Consumers will not actually pay this figure as the government’s energy price guarantee and its £400 discount scheme subsidise household bills, keeping the price for a typical household at £2,100 a year. However, from April the price guarantee will become less generous and the discount will be withdrawn, meaning the typical annual bill will rise to £3,000.
Hunt faced renewed calls on Monday to postpone the cut in support.
The consumer campaigner Martin Lewis and more than 80 charities have urged the chancellor to keep support in place for a further three months until July.
Wholesale gas prices have fallen sharply in recent months but the drop is yet to feed through into household bills because suppliers buy their energy months in advance. As a result, the price cap is expected to fall to about £2,100 from July for the remainder of the year, meaning the government would not have to subsidise bills and household energy costs would come down.
Ofgem’s chief executive, Jonathan Brearley, said: “Although wholesale prices have fallen, the price cap has not yet fallen below the planned level of the energy price guarantee.
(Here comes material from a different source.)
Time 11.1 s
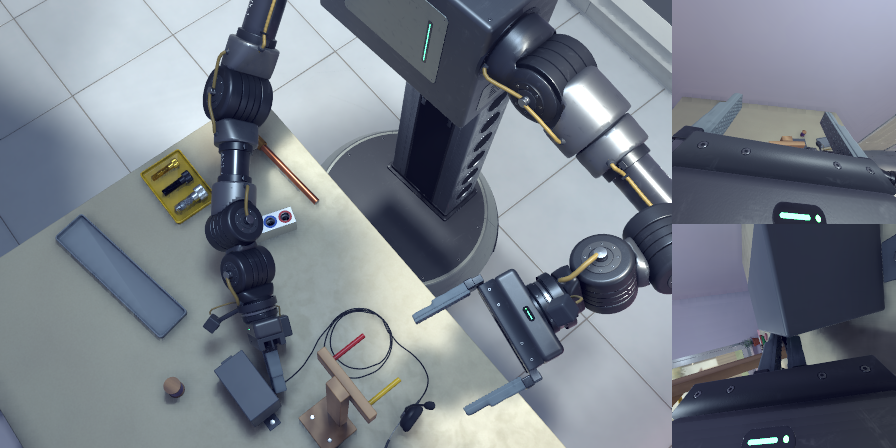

This means that on current policy, bills will rise again in April. I know that for many households this news will be deeply concerning.”
Brearley said the regulator was studying the feasibility of a social tariff for vulnerable customers with “urgency”.
The significance of Monday’s announcement is that the Ofgem cap, which limits what suppliers can charge per unit of energy, is used to calculate how much the government will pay energy suppliers to limit typical bills to £3,000.
As long as the level of the price guarantee is lower than the Ofgem price cap, the government will pay suppliers the difference to cover the cost of buying wholesale energy at prices that have been inflated by the war in Ukraine.
The Liberal Democrat leader, Ed Davey, said: “The Conservatives’ plan to hike energy bills in April will come as a hammer blow to families already struggling with soaring mortgages and rents, shopping bills and tax rises.”
The Labour shadow climate secretary, Ed Miliband, said his party would use a “proper windfall tax [on oil and gas firms] to stop prices going up in April” if it were in power.
Holly Holder of the Centre for Ageing Better said keeping the guarantee at £2,500 would be a “vital short-term intervention” and called for a social tariff to be implemented before next winter.
Office for National Statistics figures released on Monday showed that, in the past two weeks, 5% of adults said they or their household had run out of food and could not afford to buy more.
The Treasury declined to comment on the fresh calls for the cut in support to be postponed. Hunt has previously said he does not think the government has the “headroom to make a major new initiative to help people”. A government spokesperson said it is “committed to helping people with rising costs”.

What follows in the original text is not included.